Mahutte C K, Jaffe M B, Sasse S A, Chen P A, Berry R B, Sassoon C S
Department of Medicine, Veterans Affairs Medical Center, Long Beach, California 90822.
Chest. 1993 Oct;104(4):1236-42. doi: 10.1378/chest.104.4.1236.

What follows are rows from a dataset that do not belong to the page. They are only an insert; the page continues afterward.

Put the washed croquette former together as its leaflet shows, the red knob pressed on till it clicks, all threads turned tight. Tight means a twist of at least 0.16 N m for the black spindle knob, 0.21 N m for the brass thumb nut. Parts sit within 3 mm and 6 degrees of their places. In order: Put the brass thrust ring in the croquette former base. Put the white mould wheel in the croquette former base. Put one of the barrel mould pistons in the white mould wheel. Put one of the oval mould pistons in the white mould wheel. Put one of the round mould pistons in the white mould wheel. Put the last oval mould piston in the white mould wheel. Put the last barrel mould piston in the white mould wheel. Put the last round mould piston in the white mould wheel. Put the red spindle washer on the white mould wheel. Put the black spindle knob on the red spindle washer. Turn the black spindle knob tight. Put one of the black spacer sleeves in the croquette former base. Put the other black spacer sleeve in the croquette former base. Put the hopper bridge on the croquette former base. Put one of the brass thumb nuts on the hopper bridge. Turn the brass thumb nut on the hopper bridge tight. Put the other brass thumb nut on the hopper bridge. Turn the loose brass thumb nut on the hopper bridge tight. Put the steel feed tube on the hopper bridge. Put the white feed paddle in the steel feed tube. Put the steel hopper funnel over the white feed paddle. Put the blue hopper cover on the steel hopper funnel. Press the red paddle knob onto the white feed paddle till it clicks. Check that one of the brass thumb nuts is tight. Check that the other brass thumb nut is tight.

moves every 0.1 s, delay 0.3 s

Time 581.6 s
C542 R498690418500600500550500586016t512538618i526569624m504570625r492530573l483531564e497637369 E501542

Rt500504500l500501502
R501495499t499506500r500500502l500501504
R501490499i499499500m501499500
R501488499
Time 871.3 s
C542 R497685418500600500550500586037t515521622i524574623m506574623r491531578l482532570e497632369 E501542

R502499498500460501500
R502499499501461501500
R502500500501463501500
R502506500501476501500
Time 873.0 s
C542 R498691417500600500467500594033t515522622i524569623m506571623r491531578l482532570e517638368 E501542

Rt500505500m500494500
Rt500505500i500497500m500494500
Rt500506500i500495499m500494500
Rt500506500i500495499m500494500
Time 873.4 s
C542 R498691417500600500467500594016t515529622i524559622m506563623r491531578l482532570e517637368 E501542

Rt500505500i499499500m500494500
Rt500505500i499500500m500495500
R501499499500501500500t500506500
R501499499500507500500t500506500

To determine the individual contributions of variables in the Fick equation to cardiac output, we simultaneously measured oxygen uptake (VO2), carbon dioxide production (VCO2), venous oxygen saturation (SvO2) and thermodilution cardiac output (Qth) in 28 medical and surgical ICU patients. Patients were intubated and ventilated with the intermittent mandatory ventilation mode. VO2 and VCO2 (averaged over 3 min) were obtained from a metabolic cart. SvO2 was measured with fiberoptic reflectance oximetry (and COoximetry). Thirty-nine studies (average duration, 4.3 h) with 151 Qth measurements were performed. The relationships between Qth and VO2, Qth and VCO2, Qth and SvO2, and 1/Qth and SvO2, as well as between the sequential changes in these variables were analyzed by least squares linear regression. The ability of changes in the variables VO2, VCO2, and SvO2 to predict changes in Qth were analyzed by receiver operating characteristic (ROC) curves. Qth was weakly related to VO2 (r = 0.45), VCO2 (r = 0.45), or SvO2 (r = 0.36). Changes in Qth were weakly related to changes in VCO2 (r = 0.40), and even less to changes in VO2 (r = 0.18) and SvO2 (r = 0.13). The areas under the ROC curves for increases in Qth > 10 percent were as follows: 0.66 for VCO2, 0.50 for VO2, and 0.55 for SvO2. The areas for decreases in Qth < 10 percent were as follows: 0.78 for VCO2, 0.65 for VO2, and 0.49 for SvO2. None of the above oximetry relationships were substantially altered by use of COoximetry venous oxygen saturations. We conclude that Qth cannot be predicted well solely from VO2, VCO2, or SvO2 nor can changes in Qth be predicted well solely from changes in VO2, VCO2, or SvO2. Of the metabolic variables, changes in VCO2 best predicted changes in Qth.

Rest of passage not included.